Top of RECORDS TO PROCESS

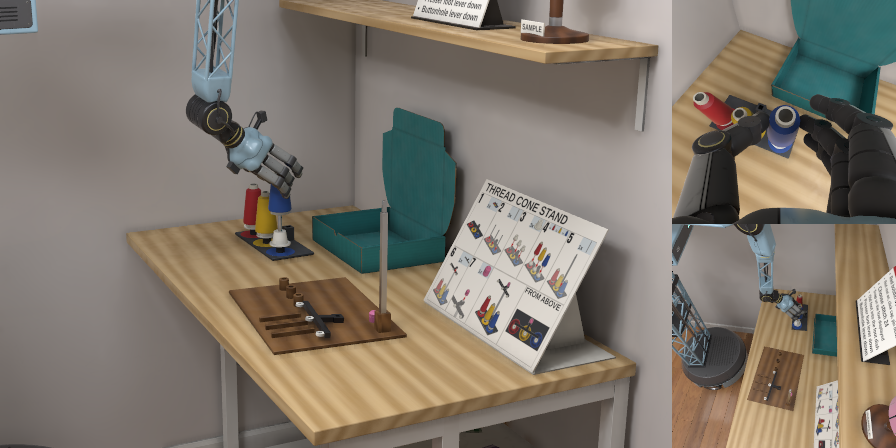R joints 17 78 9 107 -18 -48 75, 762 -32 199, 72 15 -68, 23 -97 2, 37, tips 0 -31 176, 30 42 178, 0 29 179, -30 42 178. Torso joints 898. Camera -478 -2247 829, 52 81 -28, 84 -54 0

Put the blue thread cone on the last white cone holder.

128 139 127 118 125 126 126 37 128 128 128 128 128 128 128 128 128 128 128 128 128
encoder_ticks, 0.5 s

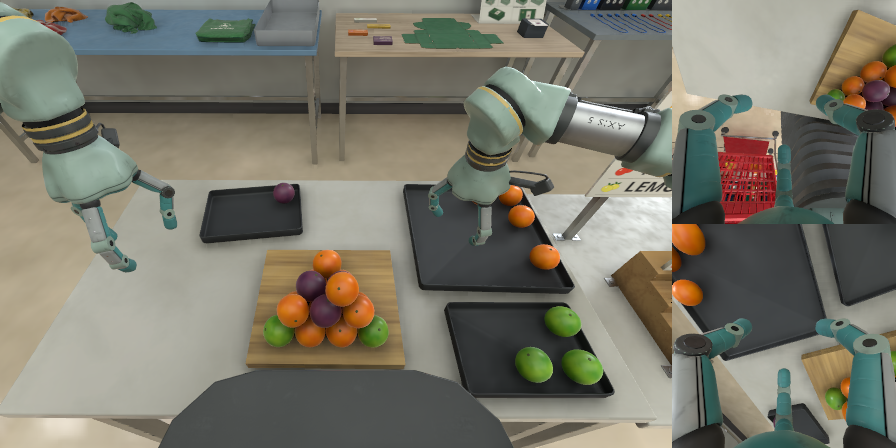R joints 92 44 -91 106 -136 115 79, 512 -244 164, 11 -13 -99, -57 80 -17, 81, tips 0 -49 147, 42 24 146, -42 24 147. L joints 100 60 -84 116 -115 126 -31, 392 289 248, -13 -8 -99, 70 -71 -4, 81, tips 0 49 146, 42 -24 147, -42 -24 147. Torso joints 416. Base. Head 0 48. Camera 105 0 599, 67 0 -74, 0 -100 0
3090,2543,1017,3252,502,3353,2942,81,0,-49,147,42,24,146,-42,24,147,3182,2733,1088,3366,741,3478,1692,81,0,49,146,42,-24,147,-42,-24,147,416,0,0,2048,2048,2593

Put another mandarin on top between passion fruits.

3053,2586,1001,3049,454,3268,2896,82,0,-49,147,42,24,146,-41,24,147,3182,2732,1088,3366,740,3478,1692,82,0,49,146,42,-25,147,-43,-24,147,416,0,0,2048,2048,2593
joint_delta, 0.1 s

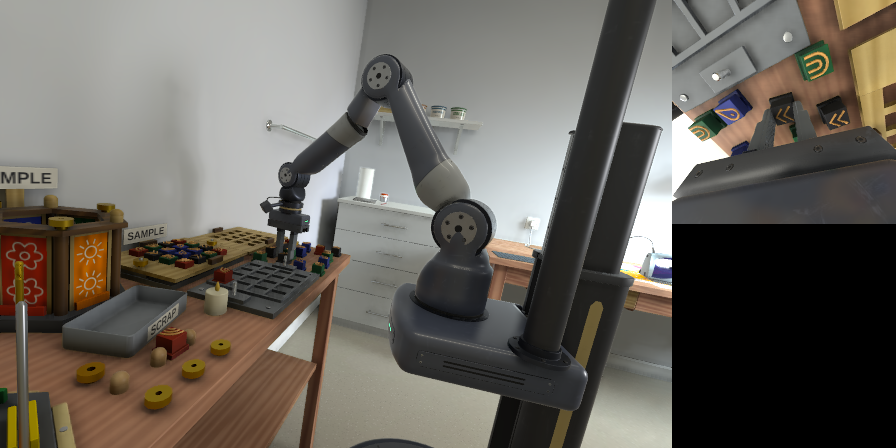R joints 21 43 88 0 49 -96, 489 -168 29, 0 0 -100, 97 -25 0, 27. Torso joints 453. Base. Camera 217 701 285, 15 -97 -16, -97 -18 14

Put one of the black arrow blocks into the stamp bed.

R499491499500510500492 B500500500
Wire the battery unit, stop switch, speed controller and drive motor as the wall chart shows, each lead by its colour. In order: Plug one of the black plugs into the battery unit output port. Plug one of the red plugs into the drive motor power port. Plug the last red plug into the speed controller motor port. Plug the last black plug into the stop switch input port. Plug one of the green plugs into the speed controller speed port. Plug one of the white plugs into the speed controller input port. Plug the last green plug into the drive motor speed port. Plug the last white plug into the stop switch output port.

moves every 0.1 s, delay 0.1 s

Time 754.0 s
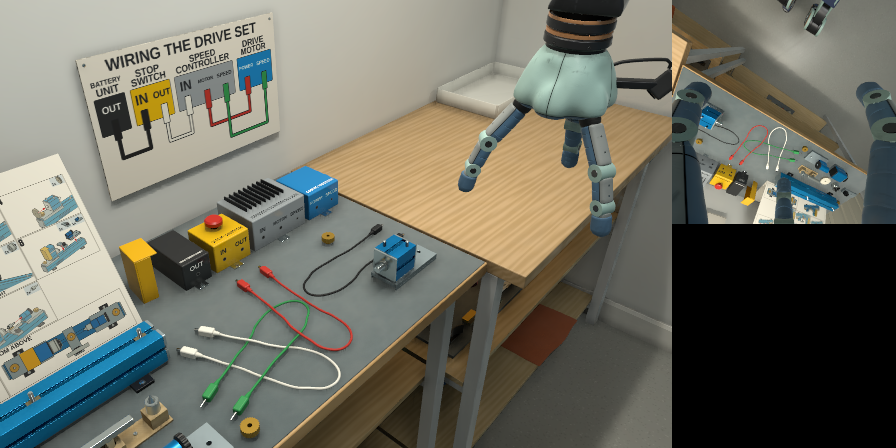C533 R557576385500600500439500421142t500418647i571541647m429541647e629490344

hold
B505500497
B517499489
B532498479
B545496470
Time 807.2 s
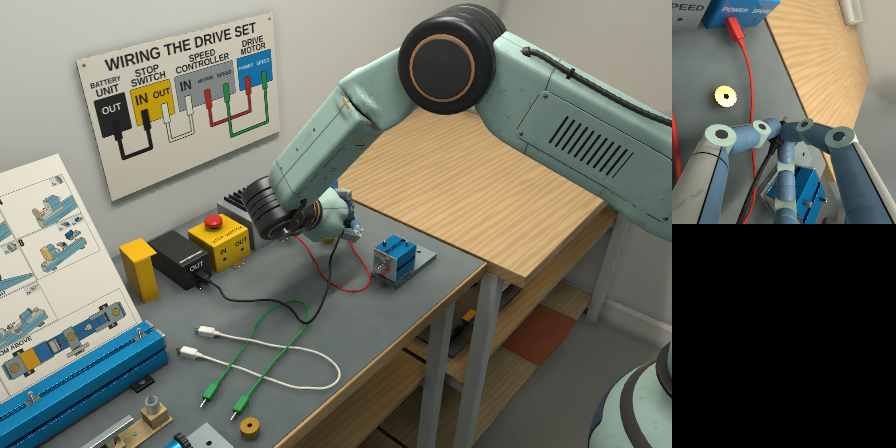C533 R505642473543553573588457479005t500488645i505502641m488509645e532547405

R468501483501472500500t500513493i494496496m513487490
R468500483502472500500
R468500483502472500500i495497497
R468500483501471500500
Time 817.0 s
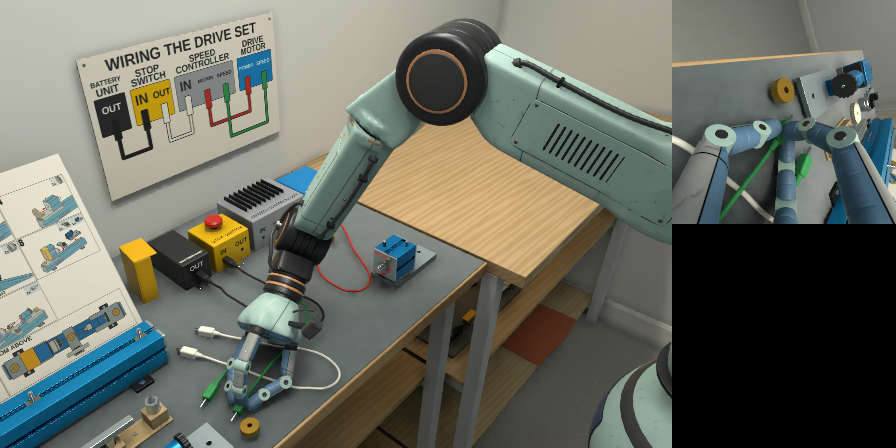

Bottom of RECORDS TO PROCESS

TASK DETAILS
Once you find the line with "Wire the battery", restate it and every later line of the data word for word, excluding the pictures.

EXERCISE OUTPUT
Wire the battery unit, stop switch, speed controller and drive motor as the wall chart shows, each lead by its colour. In order: Plug one of the black plugs into the battery unit output port. Plug one of the red plugs into the drive motor power port. Plug the last red plug into the speed controller motor port. Plug the last black plug into the stop switch input port. Plug one of the green plugs into the speed controller speed port. Plug one of the white plugs into the speed controller input port. Plug the last green plug into the drive motor speed port. Plug the last white plug into the stop switch output port.

moves every 0.1 s, delay 0.1 s

Time 754.0 s
C533 R557576385500600500439500421142t500418647i571541647m429541647e629490344

hold
B505500497
B517499489
B532498479
B545496470
Time 807.2 s
C533 R505642473543553573588457479005t500488645i505502641m488509645e532547405

R468501483501472500500t500513493i494496496m513487490
R468500483502472500500
R468500483502472500500i495497497
R468500483501471500500
Time 817.0 s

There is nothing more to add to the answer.